Buchcover Regina Dürig: Katertag – Oder: Was sagt der Knopf bei Nacht?

Der Ich-Erzähler Nico ist fünfzehn, als sein Vater arbeitslos wird und anfängt, immer mehr zu...

Rezension von Elena Waldmann

Der Ich-Erzähler Nico ist fünfzehn, als sein Vater arbeitslos wird und anfängt, immer mehr zu trinken, bis er schließlich in die Alkoholsucht abrutscht. Als er nach zwei Jahren endlich einen Entzug in einer Klinik anfängt, beschließt Nico, ihm statt eines Besuchs einen Brief dorthin zu schreiben, in dem er die Erlebnisse und seine Gefühle während des Alkoholismus seines Vaters schildert. In dieser turbulenten Zeit kommt es vor allem für die Hauptperson zu einer Reihe von Konflikten...

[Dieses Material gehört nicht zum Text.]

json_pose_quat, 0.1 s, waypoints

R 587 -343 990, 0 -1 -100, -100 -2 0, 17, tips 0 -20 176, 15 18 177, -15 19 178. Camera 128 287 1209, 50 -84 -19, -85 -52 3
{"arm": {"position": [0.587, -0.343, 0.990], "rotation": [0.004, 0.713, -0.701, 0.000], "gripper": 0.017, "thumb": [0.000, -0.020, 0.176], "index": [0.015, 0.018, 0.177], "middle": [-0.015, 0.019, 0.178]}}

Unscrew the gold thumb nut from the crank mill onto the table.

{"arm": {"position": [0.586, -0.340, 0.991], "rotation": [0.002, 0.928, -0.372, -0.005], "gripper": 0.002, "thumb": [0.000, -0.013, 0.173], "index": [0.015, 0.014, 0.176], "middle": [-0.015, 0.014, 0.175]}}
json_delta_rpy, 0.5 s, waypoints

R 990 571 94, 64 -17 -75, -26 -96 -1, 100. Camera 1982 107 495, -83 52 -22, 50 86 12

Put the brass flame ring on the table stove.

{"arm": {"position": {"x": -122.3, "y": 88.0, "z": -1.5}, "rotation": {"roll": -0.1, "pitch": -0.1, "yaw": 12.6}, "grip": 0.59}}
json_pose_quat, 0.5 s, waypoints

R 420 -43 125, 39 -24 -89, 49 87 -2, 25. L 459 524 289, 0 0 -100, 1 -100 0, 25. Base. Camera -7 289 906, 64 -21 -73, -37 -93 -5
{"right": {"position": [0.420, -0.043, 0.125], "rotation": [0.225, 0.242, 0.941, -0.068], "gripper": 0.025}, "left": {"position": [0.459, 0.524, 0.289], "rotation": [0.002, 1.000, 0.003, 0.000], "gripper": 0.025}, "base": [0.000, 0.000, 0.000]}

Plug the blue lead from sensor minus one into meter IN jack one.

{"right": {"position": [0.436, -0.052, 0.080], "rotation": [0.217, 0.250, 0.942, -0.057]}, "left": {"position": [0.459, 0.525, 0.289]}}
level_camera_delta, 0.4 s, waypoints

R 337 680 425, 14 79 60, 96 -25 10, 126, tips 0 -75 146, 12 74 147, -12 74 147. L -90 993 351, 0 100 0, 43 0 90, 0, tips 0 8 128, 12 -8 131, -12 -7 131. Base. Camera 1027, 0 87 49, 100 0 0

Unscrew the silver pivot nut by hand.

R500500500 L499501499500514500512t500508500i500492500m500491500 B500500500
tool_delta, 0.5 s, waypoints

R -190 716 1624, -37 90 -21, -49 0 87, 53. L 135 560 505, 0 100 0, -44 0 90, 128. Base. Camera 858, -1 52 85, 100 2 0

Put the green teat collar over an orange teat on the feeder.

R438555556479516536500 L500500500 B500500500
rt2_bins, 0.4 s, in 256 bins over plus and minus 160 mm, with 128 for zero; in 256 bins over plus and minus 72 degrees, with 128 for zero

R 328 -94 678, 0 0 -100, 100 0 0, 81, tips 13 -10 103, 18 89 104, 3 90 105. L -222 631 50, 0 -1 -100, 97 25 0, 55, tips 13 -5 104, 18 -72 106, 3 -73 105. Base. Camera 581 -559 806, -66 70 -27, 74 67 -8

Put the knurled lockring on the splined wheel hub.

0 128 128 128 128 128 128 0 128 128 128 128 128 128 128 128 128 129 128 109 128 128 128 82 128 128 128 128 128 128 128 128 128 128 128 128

BuchtitelKatertag – Oder: Was sagt der Knopf bei Nacht?
AutorRegina Dürig
GenreGegenwart & Zeitgeschichte
Lesealter14+
Umfang112 Seiten
Edition2011
VerlagChicken House (Carlsen Verlag)
ISBN3-5515-2034-8
Preis9,95 € (gebunden)

Der Ich-Erzähler Nico ist fünfzehn, als sein Vater arbeitslos wird und anfängt, immer mehr zu trinken, bis er schließlich in die Alkoholsucht abrutscht. Als er nach zwei Jahren endlich einen Entzug in einer Klinik anfängt, beschließt Nico, ihm statt eines Besuchs einen Brief dorthin zu schreiben, in dem er die Erlebnisse und seine Gefühle während des Alkoholismus seines Vaters schildert. In dieser turbulenten Zeit kommt es vor allem für die Hauptperson zu einer Reihe von Konflikten, von denen besonders die Blamage Nicos vor seiner ersten Liebe durch den betrunkenen Vater und dessen gefährliche Autofahrt mit den Kindern unter Alkoholeinfluss schockieren. Bis der Vater Nico am Ende einen Brief zurückschreibt, ist es ein langer Weg durch viele Höhen und Tiefen, die die Familie meistern muss und dabei doch nie die Hoffnung aufgibt.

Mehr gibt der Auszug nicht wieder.